Friday, August 31, 2012

How reliable is fact-checking?

This campaign season, when candidates in both parties appear to be frequently "stretching the truth", if not propounding outright lies about each other, the on-line fact checking sites are more important than ever for those of us not just blindly voting for one party or the other.  But how accurate is the fact checking?

Paul Ryan claimed in his convention speech that President Obama promised to keep open the auto factory in his home town, which then subsequently closed. Liberal commentators jumped on that, claiming that in fact the factory closed under the Bush administration. Sounds like good fact checking, EXCEPT that apparently the fact checkers need fact checking themselves.  See the posting Ryan's Fact-Challenged Fact Checkers for more fact checking on the fact checkers.  Actually, it's a bit hard to see how Obama could have been giving his speech at the factory if it was already closed, so one might have been suspicious of the commentator's "fact checking" right from the start..

I'm not inclined to take very seriously any of the negative advertising, from either party, going on right now - it is so obviously partisan that it is essentially meaningless.

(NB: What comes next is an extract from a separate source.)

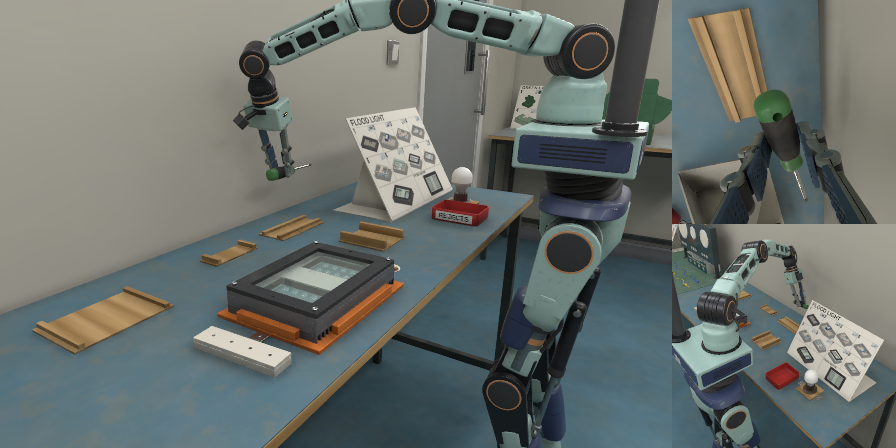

Right now one thing matters above all - getting the nation's fiscal house back in order, which means only three things in the short term (1) stimulating more private business activity, (2) eliminating the federal deficit and beginning to reduce the debt load, and (3) reforming the entitlement programs, primarily Medicare and Medicaid, that are currently unsustainable. In the medium term one might add two more related items: (4) improving our failing education system, and (5) upgrading the nation's infrastructure.  All I care about right now is what each party will do for these items.

We already know what the current administration will do, based on what they have done for these items over the last four years -- almost nothing effective.

Will Republicans do any better?  It's hard to know.